Pulmonary arterial smooth muscle cell (PASMC) migration is a key component of the
vascular remodeling that occurs during the development of hypoxic
pulmonary hypertension, although the mechanisms governing this phenomenon remain poorly understood. Aquaporin-1 (AQP1), an integral membrane
water channel protein, has recently been shown to aid in migration of endothelial cells. Since AQP1 is expressed in certain types of vascular smooth muscle, we hypothesized that AQP1 would be expressed in PASMCs and would be required for migration in response to
hypoxia. Using PCR and immunoblot techniques, we determined the expression of AQPs in pulmonary vascular smooth muscle and the effect of
hypoxia on AQP levels, and we examined the role of AQP1 in
hypoxia-induced migration in rat PASMCs using Transwell filter assays. Moreover, since the cytoplasmic tail of AQP1 contains a putative
calcium binding site and an increase in intracellular
calcium concentration ([Ca(2+)](i)) is a hallmark of hypoxic exposure in PASMCs, we also determined whether the responses were Ca(2+) dependent. Results were compared with those obtained in aortic smooth muscle cells (AoSMCs).
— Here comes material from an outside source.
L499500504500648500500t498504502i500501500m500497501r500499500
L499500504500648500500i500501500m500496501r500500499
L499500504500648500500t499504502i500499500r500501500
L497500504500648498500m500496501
We found that although AQP1 was abundant in both PASMCs and AoSMCs,
hypoxia selectively increased
AQP1 protein levels, [Ca(2+)](i), and migration in PASMCs. Blockade of Ca(2+) entry through voltage-dependent Ca(2+) or nonselective
cation channels prevented the
hypoxia-induced increase in PASMC [Ca(2+)](i), AQP1 levels, and migration. Silencing AQP1 via
siRNA also prevented
hypoxia-induced migration of PASMCs. Our results suggest that
hypoxia induces a PASMC-specific increase in [Ca(2+)](i) that results in increased
AQP1 protein levels and cell migration.